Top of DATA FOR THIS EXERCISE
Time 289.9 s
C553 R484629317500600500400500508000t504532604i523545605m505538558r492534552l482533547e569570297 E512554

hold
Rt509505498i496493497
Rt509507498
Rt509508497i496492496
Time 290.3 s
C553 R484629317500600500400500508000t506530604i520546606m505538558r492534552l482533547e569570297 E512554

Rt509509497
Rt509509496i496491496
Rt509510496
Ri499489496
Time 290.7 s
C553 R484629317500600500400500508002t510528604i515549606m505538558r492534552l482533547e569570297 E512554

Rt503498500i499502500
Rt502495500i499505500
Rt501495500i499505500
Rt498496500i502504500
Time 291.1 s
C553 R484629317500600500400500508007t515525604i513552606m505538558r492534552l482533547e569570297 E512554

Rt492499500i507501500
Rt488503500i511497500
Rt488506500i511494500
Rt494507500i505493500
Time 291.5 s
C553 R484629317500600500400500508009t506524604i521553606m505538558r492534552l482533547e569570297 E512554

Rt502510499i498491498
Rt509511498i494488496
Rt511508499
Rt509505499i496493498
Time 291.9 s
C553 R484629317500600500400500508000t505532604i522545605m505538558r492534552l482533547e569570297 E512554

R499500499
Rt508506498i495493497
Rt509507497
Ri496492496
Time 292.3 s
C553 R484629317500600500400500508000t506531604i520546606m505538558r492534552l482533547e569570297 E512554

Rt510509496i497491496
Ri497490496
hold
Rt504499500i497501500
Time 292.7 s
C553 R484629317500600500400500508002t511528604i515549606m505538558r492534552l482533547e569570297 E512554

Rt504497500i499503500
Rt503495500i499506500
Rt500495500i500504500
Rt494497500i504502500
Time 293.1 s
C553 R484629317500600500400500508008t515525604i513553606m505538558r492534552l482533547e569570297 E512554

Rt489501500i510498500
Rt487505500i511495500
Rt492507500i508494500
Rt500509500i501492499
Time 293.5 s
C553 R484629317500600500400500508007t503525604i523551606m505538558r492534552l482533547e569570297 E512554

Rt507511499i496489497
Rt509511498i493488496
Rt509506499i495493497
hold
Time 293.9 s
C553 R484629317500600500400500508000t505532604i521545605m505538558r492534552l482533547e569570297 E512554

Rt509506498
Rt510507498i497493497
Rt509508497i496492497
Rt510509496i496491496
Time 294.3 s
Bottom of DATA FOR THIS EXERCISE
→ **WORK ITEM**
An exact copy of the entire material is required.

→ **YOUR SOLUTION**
Time 289.9 s
C553 R484629317500600500400500508000t504532604i523545605m505538558r492534552l482533547e569570297 E512554

hold
Rt509505498i496493497
Rt509507498
Rt509508497i496492496
Time 290.3 s
C553 R484629317500600500400500508000t506530604i520546606m505538558r492534552l482533547e569570297 E512554

Rt509509497
Rt509509496i496491496
Rt509510496
Ri499489496
Time 290.7 s
C553 R484629317500600500400500508002t510528604i515549606m505538558r492534552l482533547e569570297 E512554

Rt503498500i499502500
Rt502495500i499505500
Rt501495500i499505500
Rt498496500i502504500
Time 291.1 s
C553 R484629317500600500400500508007t515525604i513552606m505538558r492534552l482533547e569570297 E512554

Rt492499500i507501500
Rt488503500i511497500
Rt488506500i511494500
Rt494507500i505493500
Time 291.5 s
C553 R484629317500600500400500508009t506524604i521553606m505538558r492534552l482533547e569570297 E512554

Rt502510499i498491498
Rt509511498i494488496
Rt511508499
Rt509505499i496493498
Time 291.9 s
C553 R484629317500600500400500508000t505532604i522545605m505538558r492534552l482533547e569570297 E512554

R499500499
Rt508506498i495493497
Rt509507497
Ri496492496
Time 292.3 s
C553 R484629317500600500400500508000t506531604i520546606m505538558r492534552l482533547e569570297 E512554

Rt510509496i497491496
Ri497490496
hold
Rt504499500i497501500
Time 292.7 s
C553 R484629317500600500400500508002t511528604i515549606m505538558r492534552l482533547e569570297 E512554

Rt504497500i499503500
Rt503495500i499506500
Rt500495500i500504500
Rt494497500i504502500
Time 293.1 s
C553 R484629317500600500400500508008t515525604i513553606m505538558r492534552l482533547e569570297 E512554

Rt489501500i510498500
Rt487505500i511495500
Rt492507500i508494500
Rt500509500i501492499
Time 293.5 s
C553 R484629317500600500400500508007t503525604i523551606m505538558r492534552l482533547e569570297 E512554

Rt507511499i496489497
Rt509511498i493488496
Rt509506499i495493497
hold
Time 293.9 s
C553 R484629317500600500400500508000t505532604i521545605m505538558r492534552l482533547e569570297 E512554

Rt509506498
Rt510507498i497493497
Rt509508497i496492497
Rt510509496i496491496
Time 294.3 s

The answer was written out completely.